E' la vittoria del collettivo
Le "pagellazze" di Cesena-Latina 3-0 di Gian Piero Travini per VedoBianco/VedoNero su vedobiancovedonero.wordpress.com
GOMIS 6 Nessun intervento rilevante. ORDINARIA AMMINISTRAZIONE
FONTANESI 7 Basta dargli fiducia. Basta dar fiducia e questo ragazzo è perfettamente capace di ripagarla: potrà non essere perfetto ancora, ma quando si tratta di scegliere il tempo per uscire sule laterali è meglio di un Sector. NO LIMITS
LUCCHINI 6 Una sola amnesia per lui, comunque sabotata dal resto della retroguardia: per il resto raramente i laziali riescono a farsi vedere dalle sue parti in maniera pericolosa e, quando lo fanno, devono usare le mani sulla sua schiena per postarlo. INAMOVIBILE
CAPELLI 6 Fine diplomatico, cicerone del dialogo in campo, passa la metà del tempo a rompere i coglioni a Martinelli e l’altra metà a mirare gli stinchi di Corvia. BAN KI-MOON
RENZETTI 5 Già attorno al 15′ liscia un pallone che potrebbe costar carissimo se non ci fosse del buon lavoro di legna a centrocampo. Poi perde palla, crea il danno e va pure a fare un fallo da rosso diretto, punito con un’ammonizione, la seconda, che lancia per la prossima partita Falasco titolare. Potremmo parlare di calo senza tema d’esser gufi. RIPOSO FORZATO
KESSIÉ 6 Strapotere fisico e spinta continuamente, ma il trattamento di pallone in prossimità della trequarti è da rivedere. Per 90′ fischia dalle faroge come un mantice nanico di Warcraft, trasformandosi in guerriero di tanto carattere. GIOCO DI RUOLO
CASCIONE 6 Lucidissimo nel sistemare le ‘colombe di Pasqua’ seminate da Renzetti e Kone, mentalmente libero dalla concorrenza di Sensi può provare ad imporre la sua fase di regia. Ma quando gli animi si scaldano non tiene il boccino e getta tutta la prima parte di gara alle ortiche: il giallo rimediato per proteste pesa come un macigno sul resto della prestazione e sulla sua prematura uscita. BOILING POINT (64′ FALASCO 6 Pronto è pronto: ora bisogna capire se sarà in grado di reggere 90′ da titolare senza possibilità di cambi di lusso alle spalle in caso di errore. IL MOMENTO)
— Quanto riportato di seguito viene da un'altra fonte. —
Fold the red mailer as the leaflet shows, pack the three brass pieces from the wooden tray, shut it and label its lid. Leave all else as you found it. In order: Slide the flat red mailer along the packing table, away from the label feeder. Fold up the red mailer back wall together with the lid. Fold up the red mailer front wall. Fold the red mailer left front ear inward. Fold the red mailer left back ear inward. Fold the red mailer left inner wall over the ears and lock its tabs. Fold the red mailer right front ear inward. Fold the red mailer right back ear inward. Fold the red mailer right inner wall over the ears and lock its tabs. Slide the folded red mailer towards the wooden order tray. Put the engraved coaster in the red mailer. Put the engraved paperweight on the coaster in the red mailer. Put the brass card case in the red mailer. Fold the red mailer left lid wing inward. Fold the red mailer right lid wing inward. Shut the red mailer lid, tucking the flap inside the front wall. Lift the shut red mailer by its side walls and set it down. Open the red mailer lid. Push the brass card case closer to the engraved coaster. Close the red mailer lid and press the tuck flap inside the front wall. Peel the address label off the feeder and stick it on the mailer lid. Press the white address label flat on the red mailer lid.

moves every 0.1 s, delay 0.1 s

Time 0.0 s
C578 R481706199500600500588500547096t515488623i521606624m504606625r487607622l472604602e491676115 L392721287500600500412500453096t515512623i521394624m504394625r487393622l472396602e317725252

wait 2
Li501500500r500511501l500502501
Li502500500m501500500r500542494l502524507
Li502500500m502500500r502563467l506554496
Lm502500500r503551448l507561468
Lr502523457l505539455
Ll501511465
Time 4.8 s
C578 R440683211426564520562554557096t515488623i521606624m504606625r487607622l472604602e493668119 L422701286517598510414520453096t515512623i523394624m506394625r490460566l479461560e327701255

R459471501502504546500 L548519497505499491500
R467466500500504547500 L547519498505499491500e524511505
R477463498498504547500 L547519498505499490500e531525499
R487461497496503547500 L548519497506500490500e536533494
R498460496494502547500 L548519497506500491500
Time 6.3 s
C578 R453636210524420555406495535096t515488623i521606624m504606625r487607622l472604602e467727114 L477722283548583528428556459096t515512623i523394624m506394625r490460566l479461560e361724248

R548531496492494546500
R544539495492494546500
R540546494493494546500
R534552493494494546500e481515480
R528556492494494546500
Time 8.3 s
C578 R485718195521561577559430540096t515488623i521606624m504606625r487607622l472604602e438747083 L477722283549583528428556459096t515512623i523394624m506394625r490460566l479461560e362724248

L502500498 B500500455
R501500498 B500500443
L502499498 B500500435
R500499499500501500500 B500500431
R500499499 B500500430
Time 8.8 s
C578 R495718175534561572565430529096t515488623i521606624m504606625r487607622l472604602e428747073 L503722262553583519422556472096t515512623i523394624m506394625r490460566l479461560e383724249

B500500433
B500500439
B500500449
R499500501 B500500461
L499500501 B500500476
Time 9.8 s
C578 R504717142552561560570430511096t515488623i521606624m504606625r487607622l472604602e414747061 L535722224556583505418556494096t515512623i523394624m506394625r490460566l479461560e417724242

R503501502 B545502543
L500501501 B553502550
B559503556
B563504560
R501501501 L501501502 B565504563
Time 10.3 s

VALZANIA 6 Se si tratta di mettere il pallone in terra… beh, è un po’ come chiedere ai servizi di sicurezza belgi di prevedere attacchi terroristici. Se si tratta invece di portare in avanti il pallone e di prendersi una punizione decisiva, non c’è calcio in faccia che tenga: Luca c’è. Macella cosce meglio di Daniele e’ Rumagnol, ma se non si danno minuti a giocatori così saranno sempre prestazioni discontinue. NORCINO
KONE 5,5 Vinci 3-0 a due minuti dalla fine. Non hai fatto una gran partita ma, tutto sommato, anche se in ombra, danni zero. Poi fai fallo di mano da diffidato. Bene, ma non benissimo. SUCIDIA
CIANO 7,5 Può fare tutto. E fa tutto. CIANOGOL (84′ SEVERINI SV)
RAGUSA 6 “Parlate tutti, figli di puttana”. Padron ’ntoni, se dopo che ti si infama arrivano queste prestazioni, fidati… lascia che continuiamo a parlare. Da parte nostra, quando qualcuno ha tirato fuori il 4 contro il Lanciano, noi ti abbiamo dato 6. E dopo il gol di quest’oggi rimaniamo coerenti: impegno, corsa e gol, ma anche tanti, tanti errori individuali. RIMANIAMO DEI FIGLI DI PUTTANA COERENTI (90′ IMPROTA SV)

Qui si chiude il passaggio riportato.